西水坡M45遗址集中发现蚌塑鳄龙,或与这一区临近雷龙神出没的“雷泽”有关。《山海经·海内东经》记:“雷泽中有雷神,龙身而人头.鼓其腹,在吴西。”《淮南子·坠形篇》载:“雷泽有神,龙身人首,鼓其腹而熙。”《五帝本纪·正义》引《山海经》言,“雷神”鼓其腹则“雷”。可知雷泽神作龙形,正如王充《论衡·龙虚篇》“雷龙同类”所论。上述传说中,雷泽的雷神龙身人头,以腹为鼓而雷声作;再结合蚌塑鳄龙,可知文献中的龙泽很可能就是鳄鱼池。事实上,鳄鱼在早期文明中已留下文化印记,文献中夏代的豢龙氏养的就是鳄鱼,而山西陶寺遗址出土的鳄鱼皮制作的鼉鼓,很可能就是传说中雷泽神鼓腹的实证。濮阳西水坡神秘蚌塑鳄龙纹提供了中国早期文明的文化密码,获称“华夏第一龙”。

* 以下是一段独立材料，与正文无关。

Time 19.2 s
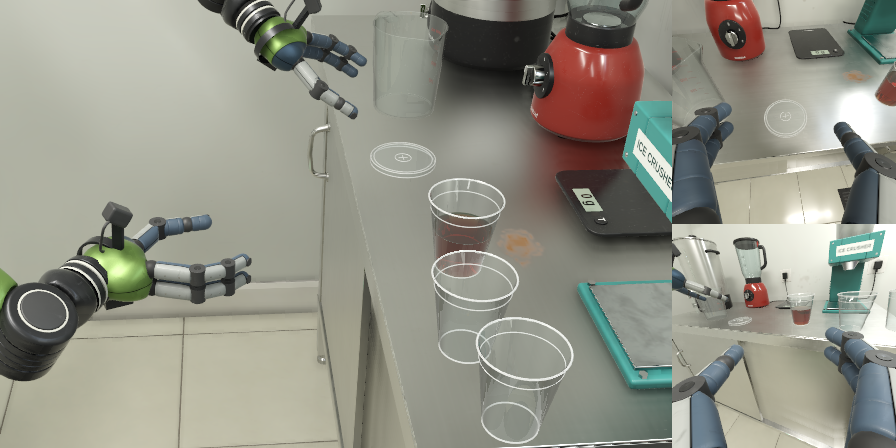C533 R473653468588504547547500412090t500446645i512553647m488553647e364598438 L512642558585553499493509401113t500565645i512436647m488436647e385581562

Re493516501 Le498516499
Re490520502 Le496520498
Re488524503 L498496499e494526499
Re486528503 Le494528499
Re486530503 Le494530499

仰韶文化后岗类型之后,太行山东麓的鳄鱼龙继续向西发展。河南中部仰韶文化“阎村类型”的汝州洪山庙遗址就发现了多件与之相关的彩绘瓮棺,其中第128号瓮棺上的彩绘鳄龙纹,头作扁圆形,身为椭圆形,由四条短弧线组合而成,细尾较长,四肢曲伏于壁,四爪分开(图一,2)。
4.长江中下游地区的鳄龙
仰韶文化阶段,长江中现有的考古学文化开始与中原仰韶、北方红山文化相呼应,出现了鳄、蛇一体的龙纹。巢湖流域凌家滩文化中出土的玉龙,头部雕出鳄鱼的须、嘴、鼻眼,龙身与红山文化玉猪龙相类,应是鳄鱼与猪龙的融合(图二,4)。距今约6000年左右的长江中游湖北黄梅焦墩大溪文化遗址也发现了河卵石摆塑的鳄龙,龙身长4.46米,头西尾东,头生一角,张口吐舌,昂首爬行;(图一,3),又称“长江流域第一龙”。

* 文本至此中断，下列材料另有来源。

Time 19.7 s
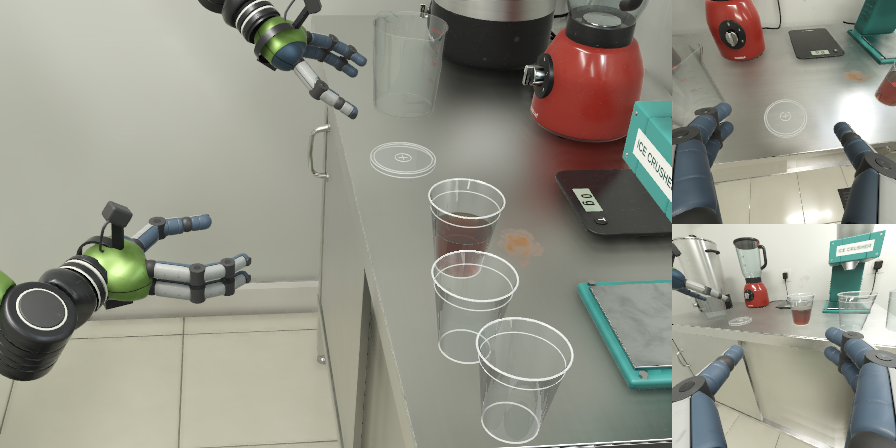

仰韶文化阶段不同区域的考古学文化体现出交互融合的特点。一方面,各地涌现出地缘特征明显的纹饰图案,如关中仰韶时期的鱼纹、鸟纹;河南中部的太阳纹、几何纹;长江中游的水波纹、几何纹。另一方面,正是在这一时期,以龙纹为代表,仰韶文化区体现出突出的文化认同与交互融合现象,如长江中下游凌家滩玉龙纹既与红山文化玉猪龙的颇多相类,猪、蛇、鳄鱼和谐共存的特征也可与中原地区蚌塑龙纹互文;同时姜寨猪龙与赵宝沟文化猪龙也存在内在联系。由是观之,仰韶时代龙的形象在东方和北方已形成相互交融的文化圈,或与当时巫师阶层间的频繁交流相关。在这一自然崇拜的文化动因下,龙的观念与形象突破文化区际,形成了文化认同。